Just so you know, they've got a model showcased on the back page of
this month's Wired. (Or is that what inspired you to ask this?)

> Practical questions:
> How long does the rail need to be to accelerate up to 2,000, 4,000, 6,000 and
> 8,000 mph respectively?

If you mean "miles per hour" (usual meaning of mph), it's usually better
(and safer) to keep all discussion of measures in the metric system when
dealing with space systems.

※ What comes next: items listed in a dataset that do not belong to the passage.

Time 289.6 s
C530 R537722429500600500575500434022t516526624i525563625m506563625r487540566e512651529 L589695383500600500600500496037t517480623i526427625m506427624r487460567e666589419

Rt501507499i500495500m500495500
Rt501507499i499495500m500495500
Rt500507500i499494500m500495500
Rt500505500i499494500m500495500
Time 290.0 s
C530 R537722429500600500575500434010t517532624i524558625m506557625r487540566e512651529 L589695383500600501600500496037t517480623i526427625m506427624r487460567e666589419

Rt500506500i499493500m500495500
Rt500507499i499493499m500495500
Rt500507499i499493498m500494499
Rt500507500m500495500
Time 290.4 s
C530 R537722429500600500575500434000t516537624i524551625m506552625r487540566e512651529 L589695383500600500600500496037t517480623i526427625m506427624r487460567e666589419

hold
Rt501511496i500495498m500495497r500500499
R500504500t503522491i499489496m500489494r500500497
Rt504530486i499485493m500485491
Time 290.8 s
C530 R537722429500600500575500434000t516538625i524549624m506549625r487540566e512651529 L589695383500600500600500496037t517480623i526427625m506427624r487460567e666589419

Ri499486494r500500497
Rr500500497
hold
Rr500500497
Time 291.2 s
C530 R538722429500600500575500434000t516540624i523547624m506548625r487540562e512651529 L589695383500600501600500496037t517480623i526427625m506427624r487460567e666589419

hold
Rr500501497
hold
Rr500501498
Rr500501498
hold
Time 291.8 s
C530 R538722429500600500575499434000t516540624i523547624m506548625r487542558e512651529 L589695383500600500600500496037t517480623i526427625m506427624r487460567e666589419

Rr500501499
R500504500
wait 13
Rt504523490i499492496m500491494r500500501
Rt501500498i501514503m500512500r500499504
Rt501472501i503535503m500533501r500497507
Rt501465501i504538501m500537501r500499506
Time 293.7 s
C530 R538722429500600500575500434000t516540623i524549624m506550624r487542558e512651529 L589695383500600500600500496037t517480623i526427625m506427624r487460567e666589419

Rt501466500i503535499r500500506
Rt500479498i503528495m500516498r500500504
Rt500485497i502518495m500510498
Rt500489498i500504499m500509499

As to the question itself, it fortunately
comes down to basic math.

L = length of launch rail in meters
A = acceleration in meters per second per second (assumed constant)
V = exit velocity in meters per second
T = time from start to exit in seconds

L = VT/2 (since initial velocity is zero)
V = AT
T = V/A
L = VV/2A

So, with an acceleration of 40 m/ss (just over 4 Gs), and a desired
exit velocity of 3,600 km/h = 1,000 m/s...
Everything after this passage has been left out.